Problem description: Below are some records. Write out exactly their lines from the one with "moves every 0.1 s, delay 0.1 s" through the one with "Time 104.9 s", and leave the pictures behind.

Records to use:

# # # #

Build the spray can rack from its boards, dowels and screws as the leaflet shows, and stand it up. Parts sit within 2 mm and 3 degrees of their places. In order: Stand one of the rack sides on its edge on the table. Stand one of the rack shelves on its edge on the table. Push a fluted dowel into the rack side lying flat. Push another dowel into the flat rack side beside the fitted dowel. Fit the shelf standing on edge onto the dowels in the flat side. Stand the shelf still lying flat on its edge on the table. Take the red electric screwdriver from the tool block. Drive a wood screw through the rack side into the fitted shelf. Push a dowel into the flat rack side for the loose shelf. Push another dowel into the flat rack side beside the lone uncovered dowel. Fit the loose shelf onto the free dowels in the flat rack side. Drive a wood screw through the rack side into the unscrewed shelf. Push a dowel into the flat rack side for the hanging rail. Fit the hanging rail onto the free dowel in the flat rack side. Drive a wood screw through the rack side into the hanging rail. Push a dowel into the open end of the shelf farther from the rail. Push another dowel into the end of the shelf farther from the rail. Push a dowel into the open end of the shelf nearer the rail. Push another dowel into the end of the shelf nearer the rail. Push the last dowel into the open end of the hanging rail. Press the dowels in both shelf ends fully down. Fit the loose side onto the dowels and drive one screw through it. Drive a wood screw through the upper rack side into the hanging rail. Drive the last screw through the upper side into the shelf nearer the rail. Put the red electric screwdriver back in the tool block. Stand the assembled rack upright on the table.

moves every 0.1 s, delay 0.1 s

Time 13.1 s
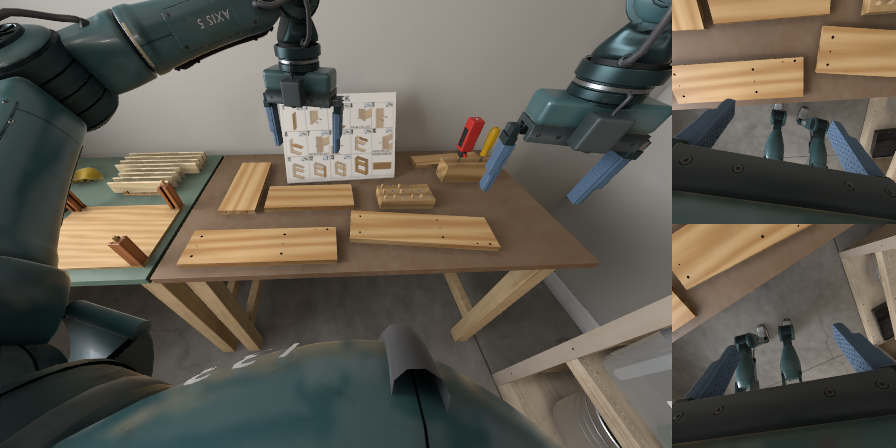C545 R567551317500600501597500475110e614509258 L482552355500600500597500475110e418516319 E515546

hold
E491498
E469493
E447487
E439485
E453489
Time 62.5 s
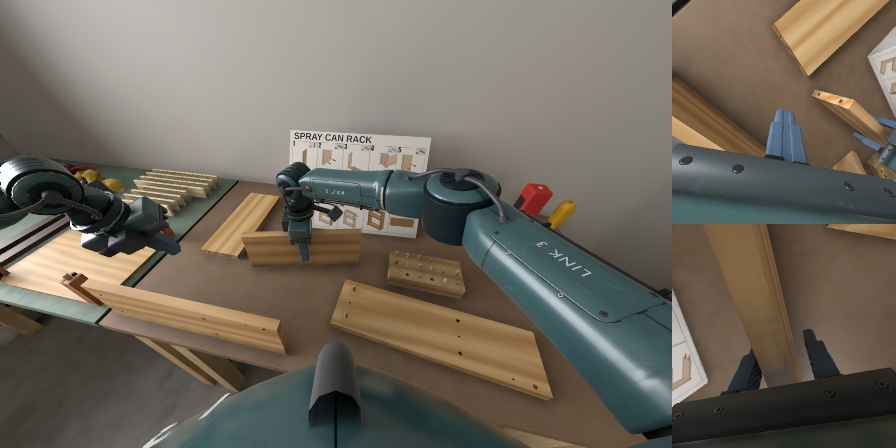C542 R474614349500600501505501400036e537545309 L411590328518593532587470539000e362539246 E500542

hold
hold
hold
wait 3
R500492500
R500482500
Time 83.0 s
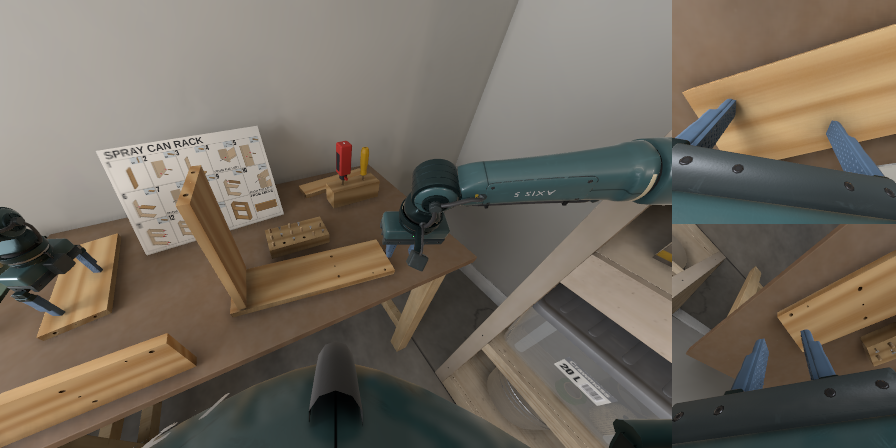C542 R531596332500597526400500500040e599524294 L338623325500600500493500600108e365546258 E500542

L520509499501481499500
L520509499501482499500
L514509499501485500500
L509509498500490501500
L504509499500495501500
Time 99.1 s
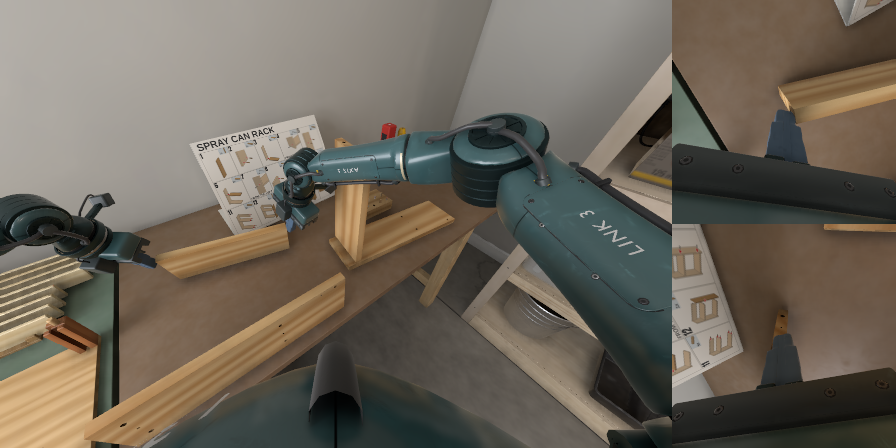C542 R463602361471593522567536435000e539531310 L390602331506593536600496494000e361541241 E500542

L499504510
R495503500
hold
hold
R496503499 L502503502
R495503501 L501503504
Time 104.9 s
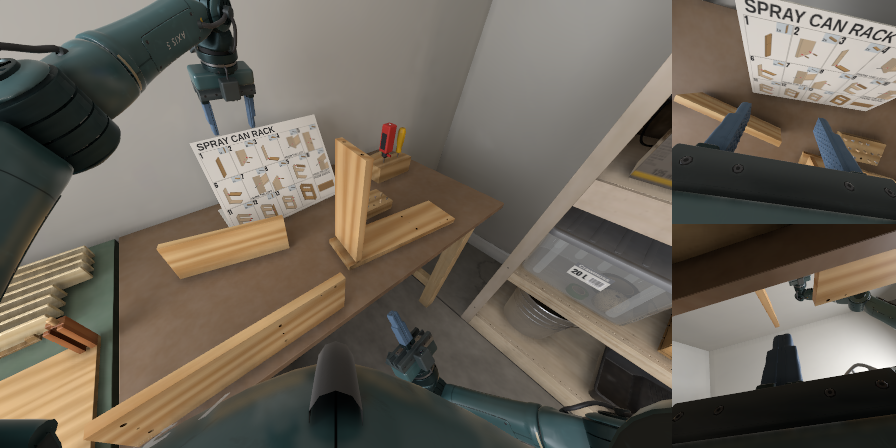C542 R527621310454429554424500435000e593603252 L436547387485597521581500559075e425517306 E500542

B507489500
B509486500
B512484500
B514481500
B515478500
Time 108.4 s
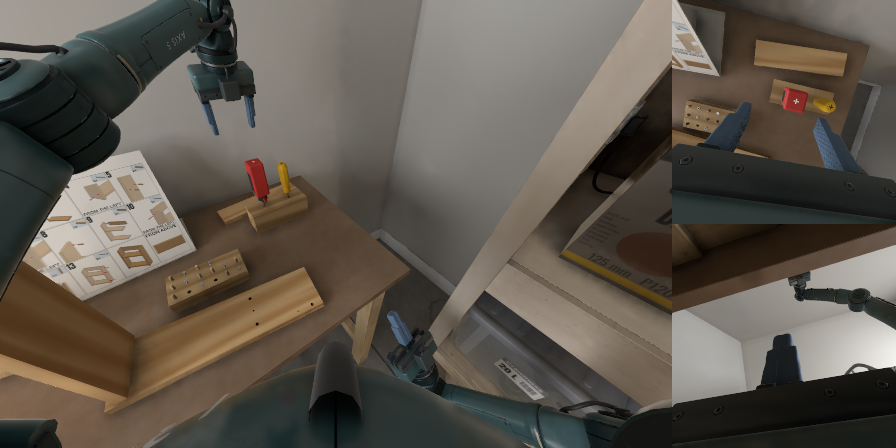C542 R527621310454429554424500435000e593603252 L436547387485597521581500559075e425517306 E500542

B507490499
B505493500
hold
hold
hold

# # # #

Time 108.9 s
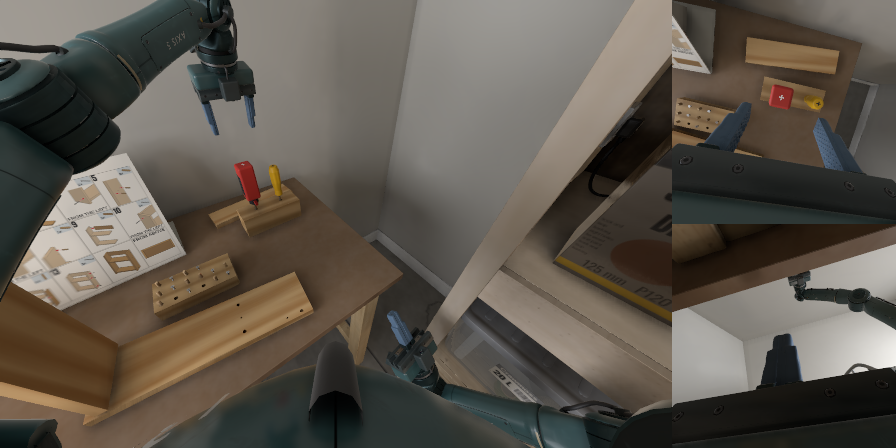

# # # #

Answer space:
moves every 0.1 s, delay 0.1 s

Time 13.1 s
C545 R567551317500600501597500475110e614509258 L482552355500600500597500475110e418516319 E515546

hold
E491498
E469493
E447487
E439485
E453489
Time 62.5 s
C542 R474614349500600501505501400036e537545309 L411590328518593532587470539000e362539246 E500542

hold
hold
hold
wait 3
R500492500
R500482500
Time 83.0 s
C542 R531596332500597526400500500040e599524294 L338623325500600500493500600108e365546258 E500542

L520509499501481499500
L520509499501482499500
L514509499501485500500
L509509498500490501500
L504509499500495501500
Time 99.1 s
C542 R463602361471593522567536435000e539531310 L390602331506593536600496494000e361541241 E500542

L499504510
R495503500
hold
hold
R496503499 L502503502
R495503501 L501503504
Time 104.9 s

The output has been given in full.